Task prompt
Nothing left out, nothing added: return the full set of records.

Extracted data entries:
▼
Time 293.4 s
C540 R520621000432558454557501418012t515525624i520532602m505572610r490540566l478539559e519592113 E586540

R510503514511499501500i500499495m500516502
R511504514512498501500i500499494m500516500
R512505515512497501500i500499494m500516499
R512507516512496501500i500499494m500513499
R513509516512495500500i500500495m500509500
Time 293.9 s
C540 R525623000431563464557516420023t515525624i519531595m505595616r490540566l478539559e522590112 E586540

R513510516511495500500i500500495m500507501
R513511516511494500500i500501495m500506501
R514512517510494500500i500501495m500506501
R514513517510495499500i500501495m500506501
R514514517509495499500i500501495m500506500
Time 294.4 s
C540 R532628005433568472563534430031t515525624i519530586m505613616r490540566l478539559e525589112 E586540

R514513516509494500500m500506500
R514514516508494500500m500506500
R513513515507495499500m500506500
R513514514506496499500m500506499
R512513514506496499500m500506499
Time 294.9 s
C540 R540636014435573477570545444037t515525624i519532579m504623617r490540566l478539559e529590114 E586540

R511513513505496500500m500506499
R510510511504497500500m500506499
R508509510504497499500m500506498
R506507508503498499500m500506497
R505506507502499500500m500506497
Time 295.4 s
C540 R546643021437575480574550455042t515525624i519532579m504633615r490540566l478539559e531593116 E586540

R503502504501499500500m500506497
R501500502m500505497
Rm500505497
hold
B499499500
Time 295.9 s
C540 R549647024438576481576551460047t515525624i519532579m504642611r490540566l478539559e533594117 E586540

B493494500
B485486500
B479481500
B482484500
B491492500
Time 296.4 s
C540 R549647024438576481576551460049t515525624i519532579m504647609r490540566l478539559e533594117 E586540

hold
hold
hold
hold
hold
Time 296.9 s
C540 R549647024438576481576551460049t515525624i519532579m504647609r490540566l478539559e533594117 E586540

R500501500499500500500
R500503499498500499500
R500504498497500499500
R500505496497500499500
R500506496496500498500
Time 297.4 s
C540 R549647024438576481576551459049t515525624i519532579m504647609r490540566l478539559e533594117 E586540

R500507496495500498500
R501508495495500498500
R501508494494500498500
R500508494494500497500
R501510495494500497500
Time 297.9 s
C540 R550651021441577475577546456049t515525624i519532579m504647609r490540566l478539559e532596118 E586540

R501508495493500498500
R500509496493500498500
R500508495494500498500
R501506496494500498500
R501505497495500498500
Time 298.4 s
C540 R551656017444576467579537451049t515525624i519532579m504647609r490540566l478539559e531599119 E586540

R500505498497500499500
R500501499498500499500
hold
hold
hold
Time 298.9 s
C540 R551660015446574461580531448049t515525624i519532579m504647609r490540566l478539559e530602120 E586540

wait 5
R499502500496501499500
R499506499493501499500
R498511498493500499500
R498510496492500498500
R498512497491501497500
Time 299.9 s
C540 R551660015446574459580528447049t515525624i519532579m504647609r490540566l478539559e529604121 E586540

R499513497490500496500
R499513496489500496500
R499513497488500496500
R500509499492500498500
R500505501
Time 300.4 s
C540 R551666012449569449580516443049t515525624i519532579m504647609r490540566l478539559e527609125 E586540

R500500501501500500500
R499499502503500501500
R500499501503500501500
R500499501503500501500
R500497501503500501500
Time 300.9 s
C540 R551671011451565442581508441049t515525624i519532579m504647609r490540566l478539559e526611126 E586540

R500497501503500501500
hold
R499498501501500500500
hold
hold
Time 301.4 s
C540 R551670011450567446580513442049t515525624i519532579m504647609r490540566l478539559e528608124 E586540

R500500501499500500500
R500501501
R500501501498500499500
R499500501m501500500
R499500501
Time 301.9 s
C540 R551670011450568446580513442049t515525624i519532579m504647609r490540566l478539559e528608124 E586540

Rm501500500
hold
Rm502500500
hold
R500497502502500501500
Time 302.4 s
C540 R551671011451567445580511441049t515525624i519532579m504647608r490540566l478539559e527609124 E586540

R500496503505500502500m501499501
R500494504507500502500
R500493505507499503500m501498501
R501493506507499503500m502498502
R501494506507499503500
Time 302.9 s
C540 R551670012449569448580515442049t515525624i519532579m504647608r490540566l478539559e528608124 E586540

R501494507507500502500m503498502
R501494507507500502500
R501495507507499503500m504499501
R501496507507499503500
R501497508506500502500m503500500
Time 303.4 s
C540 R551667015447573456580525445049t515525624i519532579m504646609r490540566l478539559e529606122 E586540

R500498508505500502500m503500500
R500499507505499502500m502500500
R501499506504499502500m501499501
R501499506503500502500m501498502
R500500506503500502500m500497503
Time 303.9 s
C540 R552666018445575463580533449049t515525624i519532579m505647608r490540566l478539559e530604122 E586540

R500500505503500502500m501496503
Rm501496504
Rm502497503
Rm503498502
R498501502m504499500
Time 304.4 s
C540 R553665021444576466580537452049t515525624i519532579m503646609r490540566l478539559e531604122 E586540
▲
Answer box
Time 293.4 s
C540 R520621000432558454557501418012t515525624i520532602m505572610r490540566l478539559e519592113 E586540

R510503514511499501500i500499495m500516502
R511504514512498501500i500499494m500516500
R512505515512497501500i500499494m500516499
R512507516512496501500i500499494m500513499
R513509516512495500500i500500495m500509500
Time 293.9 s
C540 R525623000431563464557516420023t515525624i519531595m505595616r490540566l478539559e522590112 E586540

R513510516511495500500i500500495m500507501
R513511516511494500500i500501495m500506501
R514512517510494500500i500501495m500506501
R514513517510495499500i500501495m500506501
R514514517509495499500i500501495m500506500
Time 294.4 s
C540 R532628005433568472563534430031t515525624i519530586m505613616r490540566l478539559e525589112 E586540

R514513516509494500500m500506500
R514514516508494500500m500506500
R513513515507495499500m500506500
R513514514506496499500m500506499
R512513514506496499500m500506499
Time 294.9 s
C540 R540636014435573477570545444037t515525624i519532579m504623617r490540566l478539559e529590114 E586540

R511513513505496500500m500506499
R510510511504497500500m500506499
R508509510504497499500m500506498
R506507508503498499500m500506497
R505506507502499500500m500506497
Time 295.4 s
C540 R546643021437575480574550455042t515525624i519532579m504633615r490540566l478539559e531593116 E586540

R503502504501499500500m500506497
R501500502m500505497
Rm500505497
hold
B499499500
Time 295.9 s
C540 R549647024438576481576551460047t515525624i519532579m504642611r490540566l478539559e533594117 E586540

B493494500
B485486500
B479481500
B482484500
B491492500
Time 296.4 s
C540 R549647024438576481576551460049t515525624i519532579m504647609r490540566l478539559e533594117 E586540

hold
hold
hold
hold
hold
Time 296.9 s
C540 R549647024438576481576551460049t515525624i519532579m504647609r490540566l478539559e533594117 E586540

R500501500499500500500
R500503499498500499500
R500504498497500499500
R500505496497500499500
R500506496496500498500
Time 297.4 s
C540 R549647024438576481576551459049t515525624i519532579m504647609r490540566l478539559e533594117 E586540

R500507496495500498500
R501508495495500498500
R501508494494500498500
R500508494494500497500
R501510495494500497500
Time 297.9 s
C540 R550651021441577475577546456049t515525624i519532579m504647609r490540566l478539559e532596118 E586540

R501508495493500498500
R500509496493500498500
R500508495494500498500
R501506496494500498500
R501505497495500498500
Time 298.4 s
C540 R551656017444576467579537451049t515525624i519532579m504647609r490540566l478539559e531599119 E586540

R500505498497500499500
R500501499498500499500
hold
hold
hold
Time 298.9 s
C540 R551660015446574461580531448049t515525624i519532579m504647609r490540566l478539559e530602120 E586540

wait 5
R499502500496501499500
R499506499493501499500
R498511498493500499500
R498510496492500498500
R498512497491501497500
Time 299.9 s
C540 R551660015446574459580528447049t515525624i519532579m504647609r490540566l478539559e529604121 E586540

R499513497490500496500
R499513496489500496500
R499513497488500496500
R500509499492500498500
R500505501
Time 300.4 s
C540 R551666012449569449580516443049t515525624i519532579m504647609r490540566l478539559e527609125 E586540

R500500501501500500500
R499499502503500501500
R500499501503500501500
R500499501503500501500
R500497501503500501500
Time 300.9 s
C540 R551671011451565442581508441049t515525624i519532579m504647609r490540566l478539559e526611126 E586540

R500497501503500501500
hold
R499498501501500500500
hold
hold
Time 301.4 s
C540 R551670011450567446580513442049t515525624i519532579m504647609r490540566l478539559e528608124 E586540

R500500501499500500500
R500501501
R500501501498500499500
R499500501m501500500
R499500501
Time 301.9 s
C540 R551670011450568446580513442049t515525624i519532579m504647609r490540566l478539559e528608124 E586540

Rm501500500
hold
Rm502500500
hold
R500497502502500501500
Time 302.4 s
C540 R551671011451567445580511441049t515525624i519532579m504647608r490540566l478539559e527609124 E586540

R500496503505500502500m501499501
R500494504507500502500
R500493505507499503500m501498501
R501493506507499503500m502498502
R501494506507499503500
Time 302.9 s
C540 R551670012449569448580515442049t515525624i519532579m504647608r490540566l478539559e528608124 E586540

R501494507507500502500m503498502
R501494507507500502500
R501495507507499503500m504499501
R501496507507499503500
R501497508506500502500m503500500
Time 303.4 s
C540 R551667015447573456580525445049t515525624i519532579m504646609r490540566l478539559e529606122 E586540

R500498508505500502500m503500500
R500499507505499502500m502500500
R501499506504499502500m501499501
R501499506503500502500m501498502
R500500506503500502500m500497503
Time 303.9 s
C540 R552666018445575463580533449049t515525624i519532579m505647608r490540566l478539559e530604122 E586540

R500500505503500502500m501496503
Rm501496504
Rm502497503
Rm503498502
R498501502m504499500
Time 304.4 s
C540 R553665021444576466580537452049t515525624i519532579m503646609r490540566l478539559e531604122 E586540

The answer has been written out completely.